Chronology Current Month Current Thread Current Date
[Year List] [Month List (current year)] [Date Index] [Thread Index] [Thread Prev] [Thread Next] [Date Prev] [Date Next]

[Phys-l] quote of the day



Here is an amusing passage:

The present does not seem to me to be an opportune time to enter
into the investigation of the cause of the acceleration of
natural motion(*), concerning which various philosophers have
produced various opinions, some of them reducing this to approach
to the center; others to the presence of successively less parts
of the medium remaining to be divided; and others to a certain
extrusion by the surrounding medium which, in rejoining itself
behind the moveable, goes pressing and continually pushing it
out. Such fantasies, and others like them, would have to be
examined and resolved, with little gain.
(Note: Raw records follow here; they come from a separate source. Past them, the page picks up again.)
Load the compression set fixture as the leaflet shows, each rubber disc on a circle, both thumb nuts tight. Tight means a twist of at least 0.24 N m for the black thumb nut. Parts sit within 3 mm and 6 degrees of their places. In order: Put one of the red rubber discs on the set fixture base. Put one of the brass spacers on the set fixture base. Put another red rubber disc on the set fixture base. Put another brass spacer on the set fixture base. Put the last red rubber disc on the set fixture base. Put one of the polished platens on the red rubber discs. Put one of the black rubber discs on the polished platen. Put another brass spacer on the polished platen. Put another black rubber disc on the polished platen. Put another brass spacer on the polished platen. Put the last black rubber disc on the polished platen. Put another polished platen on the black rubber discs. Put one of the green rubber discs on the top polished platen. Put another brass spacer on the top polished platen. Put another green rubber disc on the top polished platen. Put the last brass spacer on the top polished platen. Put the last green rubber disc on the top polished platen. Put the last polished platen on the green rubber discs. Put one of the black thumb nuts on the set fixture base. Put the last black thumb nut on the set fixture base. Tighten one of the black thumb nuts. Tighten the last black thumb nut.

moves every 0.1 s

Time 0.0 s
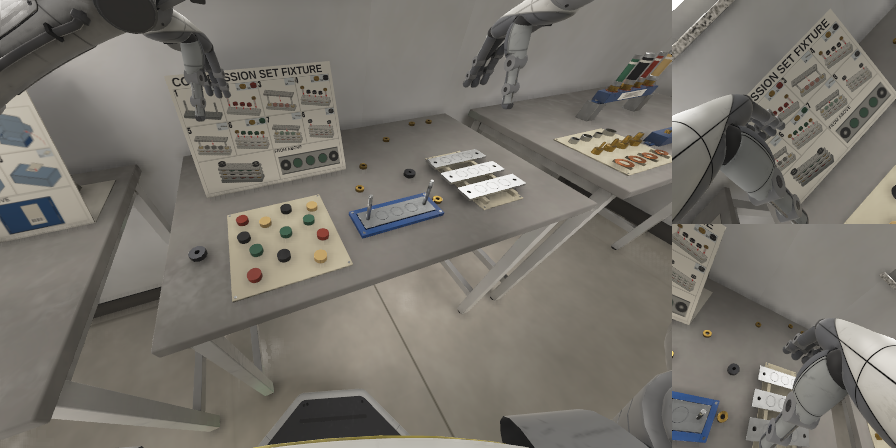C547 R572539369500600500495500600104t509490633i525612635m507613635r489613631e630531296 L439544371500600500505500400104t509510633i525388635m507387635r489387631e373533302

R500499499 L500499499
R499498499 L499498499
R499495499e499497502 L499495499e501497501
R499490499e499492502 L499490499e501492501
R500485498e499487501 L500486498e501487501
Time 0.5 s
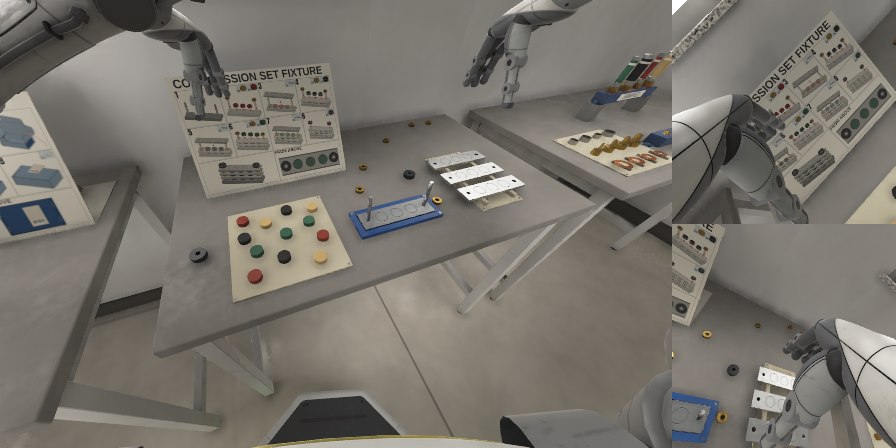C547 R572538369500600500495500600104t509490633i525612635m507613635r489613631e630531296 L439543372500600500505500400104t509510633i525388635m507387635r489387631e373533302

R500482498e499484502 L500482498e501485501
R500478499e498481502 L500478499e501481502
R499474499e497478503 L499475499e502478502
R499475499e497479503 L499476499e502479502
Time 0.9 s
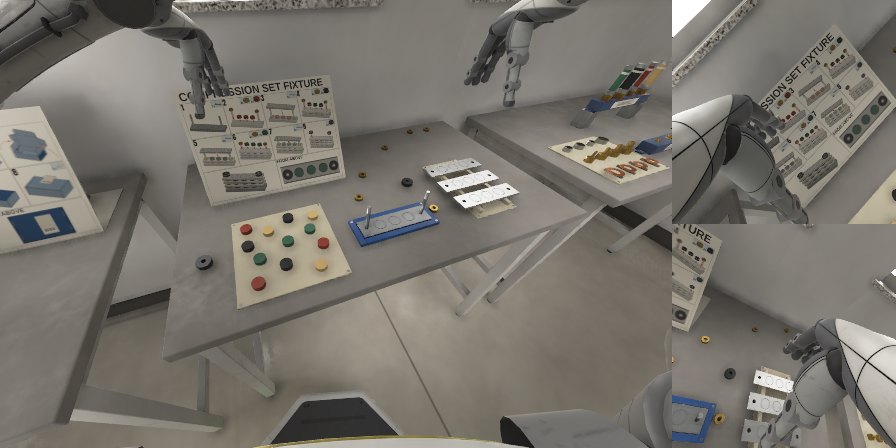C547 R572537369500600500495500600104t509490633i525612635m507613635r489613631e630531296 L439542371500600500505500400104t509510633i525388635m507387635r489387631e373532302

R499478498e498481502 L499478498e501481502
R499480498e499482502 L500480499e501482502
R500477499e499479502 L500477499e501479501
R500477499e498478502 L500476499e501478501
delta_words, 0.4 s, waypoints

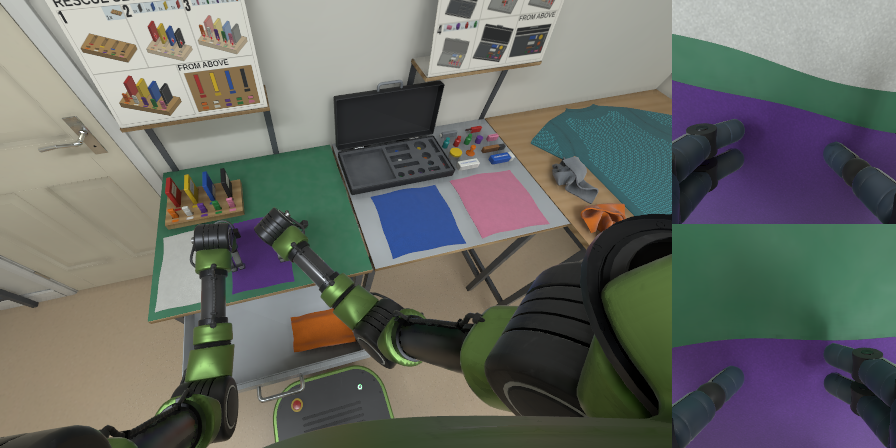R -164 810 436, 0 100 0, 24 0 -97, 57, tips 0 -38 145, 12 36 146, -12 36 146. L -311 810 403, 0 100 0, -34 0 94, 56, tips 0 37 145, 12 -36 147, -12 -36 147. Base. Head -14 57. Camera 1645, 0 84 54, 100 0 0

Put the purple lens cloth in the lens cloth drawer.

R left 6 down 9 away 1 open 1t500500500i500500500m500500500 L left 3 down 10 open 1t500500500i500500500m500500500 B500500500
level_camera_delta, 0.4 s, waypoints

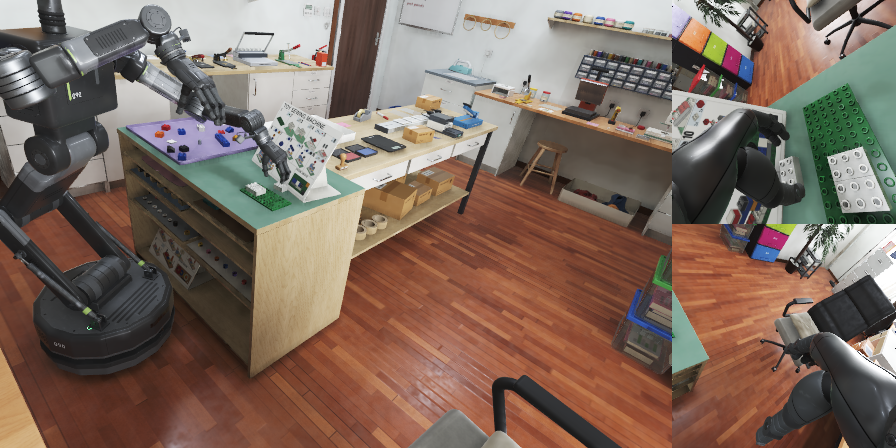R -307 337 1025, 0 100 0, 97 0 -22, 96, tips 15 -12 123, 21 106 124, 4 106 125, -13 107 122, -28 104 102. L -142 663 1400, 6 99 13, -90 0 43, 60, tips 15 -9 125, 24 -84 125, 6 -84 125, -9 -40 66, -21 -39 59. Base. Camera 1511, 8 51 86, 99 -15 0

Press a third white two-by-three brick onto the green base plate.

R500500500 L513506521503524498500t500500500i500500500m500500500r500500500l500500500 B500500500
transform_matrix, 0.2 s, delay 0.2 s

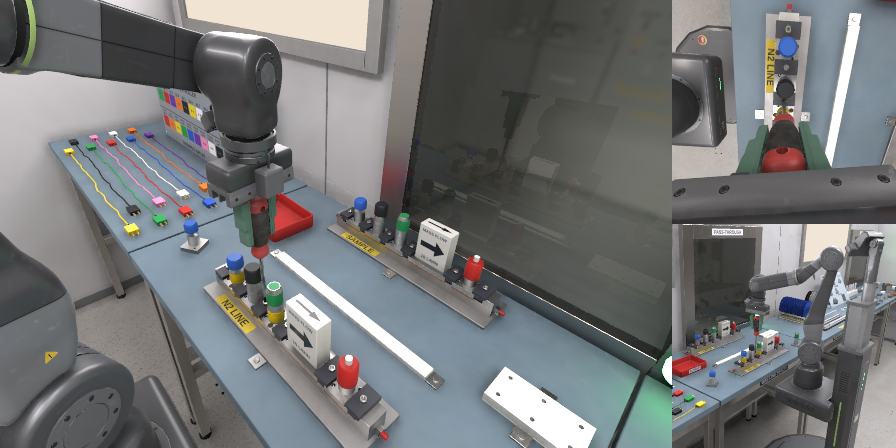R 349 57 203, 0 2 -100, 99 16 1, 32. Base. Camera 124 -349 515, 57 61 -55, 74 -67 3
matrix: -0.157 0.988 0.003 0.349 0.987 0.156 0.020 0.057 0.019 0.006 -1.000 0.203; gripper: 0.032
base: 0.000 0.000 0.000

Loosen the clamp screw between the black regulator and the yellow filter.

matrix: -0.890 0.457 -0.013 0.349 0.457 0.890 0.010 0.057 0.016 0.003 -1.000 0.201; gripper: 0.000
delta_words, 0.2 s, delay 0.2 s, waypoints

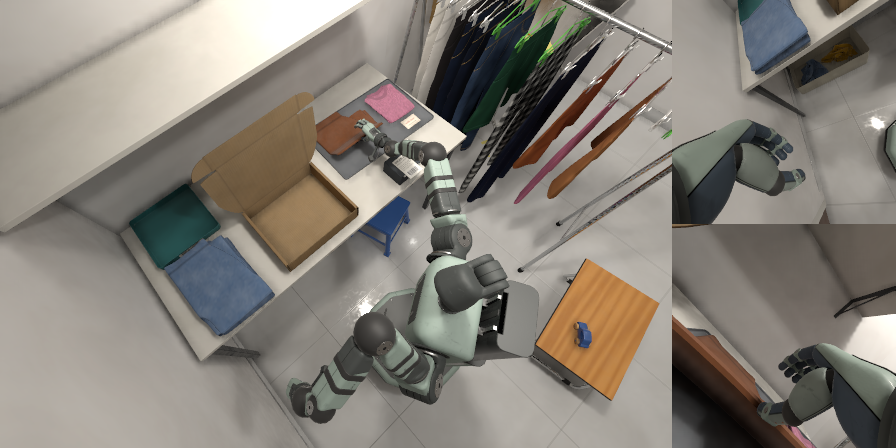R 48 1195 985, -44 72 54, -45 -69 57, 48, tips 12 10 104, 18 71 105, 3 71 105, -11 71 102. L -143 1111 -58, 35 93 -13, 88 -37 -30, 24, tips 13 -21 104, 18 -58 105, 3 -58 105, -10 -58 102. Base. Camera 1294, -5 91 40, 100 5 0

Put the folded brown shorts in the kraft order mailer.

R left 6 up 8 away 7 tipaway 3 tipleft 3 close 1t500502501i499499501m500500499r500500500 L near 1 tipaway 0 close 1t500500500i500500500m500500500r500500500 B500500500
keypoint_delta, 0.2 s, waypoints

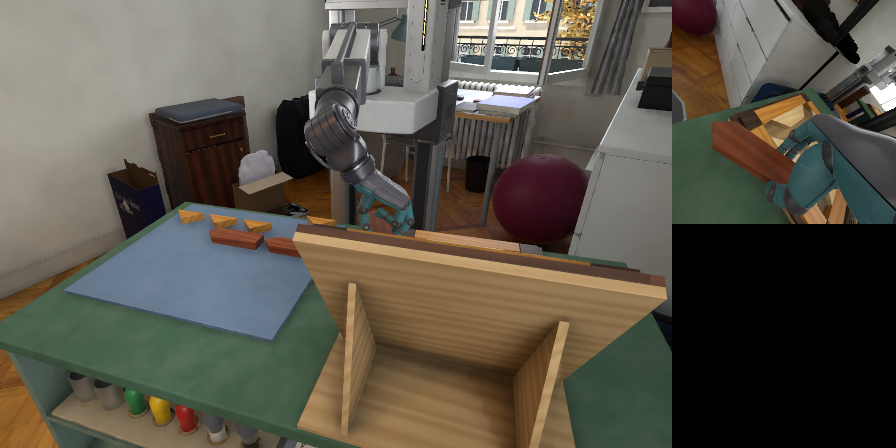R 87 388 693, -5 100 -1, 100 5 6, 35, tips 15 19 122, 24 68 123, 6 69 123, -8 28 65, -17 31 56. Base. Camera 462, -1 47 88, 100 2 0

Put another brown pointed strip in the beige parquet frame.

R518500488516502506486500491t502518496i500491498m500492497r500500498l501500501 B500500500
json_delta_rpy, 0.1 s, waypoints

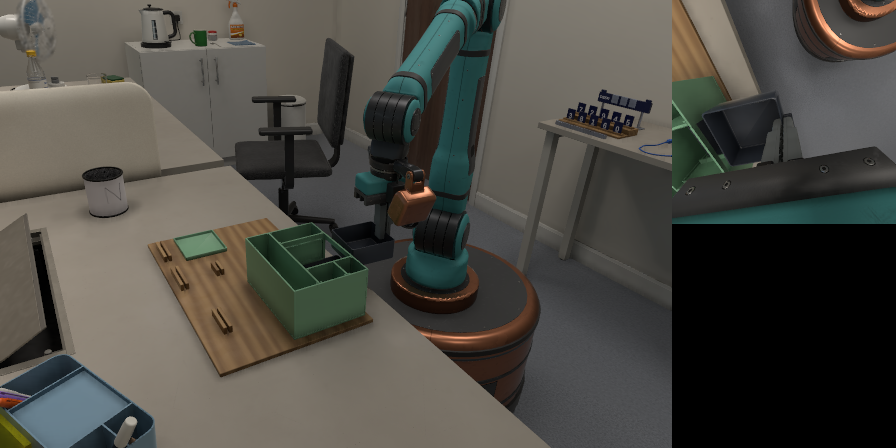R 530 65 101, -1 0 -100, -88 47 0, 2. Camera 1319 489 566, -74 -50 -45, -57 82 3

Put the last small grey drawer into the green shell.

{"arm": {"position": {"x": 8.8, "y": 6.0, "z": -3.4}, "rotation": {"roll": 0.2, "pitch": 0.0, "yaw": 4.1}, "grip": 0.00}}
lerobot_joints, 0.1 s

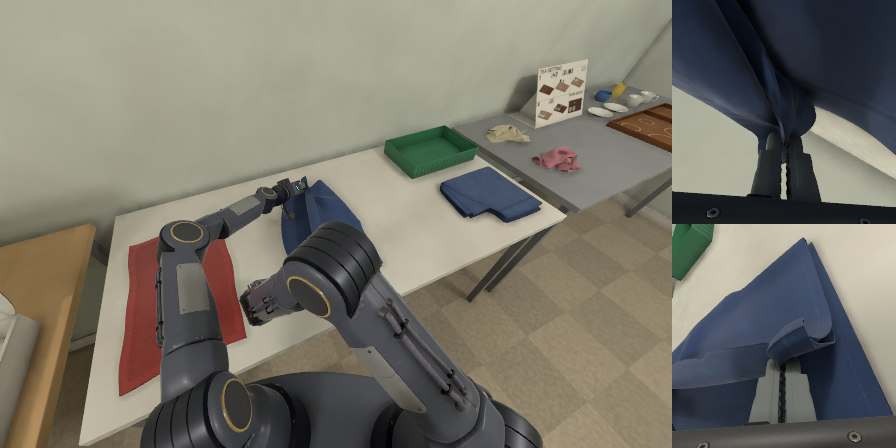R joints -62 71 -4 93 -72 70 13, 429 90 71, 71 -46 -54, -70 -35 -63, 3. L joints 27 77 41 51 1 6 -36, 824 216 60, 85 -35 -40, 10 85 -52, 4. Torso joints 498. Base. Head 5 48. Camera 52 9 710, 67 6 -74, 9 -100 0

For the present, it
suffices our Author that we understand him to want us to
investigate and demonstrate some attributes of a motion so
accelerated (whatever be the cause of its acceleration) that the
momenta of its speed go increasing, after its departure from rest,
in that simple ratio with which the continuation of time
increases, which is the same as to say that in equal times, equal
additions of speed are made.


*) Note: "natural motion" == free fall in a gravitational field.

=======================

If you don't recognize the passage, you can find the source easily
enough. Googling suffices.

And no, please don't tell me I'm making an appeal to authority. I am
not arguing the correctness of the passage based on who said it. The
ideas are important no matter who said them.

I will have more to say about these ideas tomorrow.